Couronné par le jury Rêvolution du festival Cinemamed et déjà primé au Fiff à Namur, le film d’Erige Sehiri sort dans les salles aujourd’hui. Au fil d’une journée ordinaire, il explore les espoirs de la jeunesse en Tunisie. Pays que le long métrage représente dans la course aux oscars. (Vidéo)
La campagne est encore endormie sous le soleil timide du début de matinée. Au loin, une camionnette se charge peu à peu de travailleurs et d’une majorité de travailleuses. C’est la période de la cueillette des figues ; le travail requiert de l’habileté et une main-d’œuvre qualifiée dont de nombreuses femmes reconnues pour leur délicatesse et leur doigté. Le propriétaire du verger compte sur ses recrues bien formées pour que le travail soit rondement mené. Habituées à travailler ensemble, les femmes se saluent et partagent leurs espoirs, leurs soucis et leurs secrets en chemin.
Jeunesse en attente
Les problèmes d’argent et de terrain, le regard des parents, le manque d’emploi et d’opportunités s’invitent dans toutes les conversations. À travers le quotidien de ces travailleurs perchés dans les arbres ou portant de lourds paniers, le film dresse un portrait social (statut, salaires, familles) de la Tunisie, charriant dans son sillage son lot d’amours présentes ou contrariées. Avec l’honneur et la réputation en point de mire pour chacune, quoi qu’on en dise…
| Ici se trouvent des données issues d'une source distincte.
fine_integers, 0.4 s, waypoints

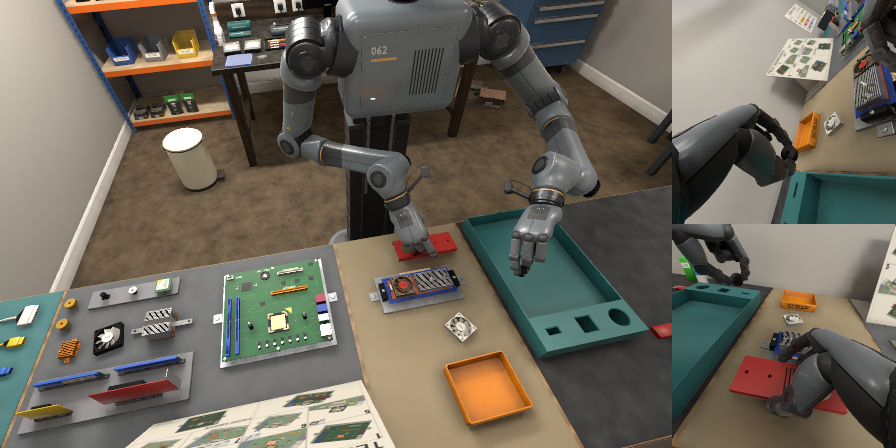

La figue est un fruit délicat qu’il faut cueillir à son apogée sans l’abîmer ni briser les branches de l’arbre qui l’ont vu naître. La métaphore vaut pour la jeunesse tunisienne impatiente de s’élancer dans la vie et de vivre ses premières amours… La réalisatrice filme avec soin ces visages où s’inscrit la profondeur des sentiments et des questionnements. Un cinéma proche du réel qui contribue à sortir de l’ombre ces anonymes aux yeux doux, tous comédiens amateurs.
La lumière baigne littéralement cette fiction à la photographie naturaliste et aux allures de documentaire. L’histoire se déroule au fil de cette unique journée de cueillette, du lever au coucher de soleil. À travers elle, les traditions et les défis du pays se donnent à voir.
En route vers les oscars
Au fil du jour, Érige Sehiri (La Voie normale) explore l’amour sous toutes ses formes (jalousie, envie, bravade, regrets) et à tous les âges de la vie. Le film dévoile une jeunesse tiraillée entre désir de modernité (via les réseaux sociaux) et traditions étouffantes. Grâce à cette unité de lieu et de temps – dix heures sous le soleil à voir les hommes qui s’octroient tous les droits et les filles qui revendiquent leur liberté –, Erige Sehiri établit une sorte de cartographie du quotidien dans cette Tunisie rurale évoluant loin de la rumeur des grandes villes. Un coin de pays en demande de changements, comme sa jeunesse.
Malgré quelques longueurs, ce deuxième long métrage très organique de la Franco-Tunisienne Érige Sehiri charrie dans son sillage beaucoup de pertinence, de justesse et de douceur. Sacré Bayard d’Or lors du Festival international du Film francophone (Fiff) de Namur à la rentrée, il avait été présenté à la Quinzaine des réalisateurs à Cannes. Il représente la Tunisie dans la course aux oscars.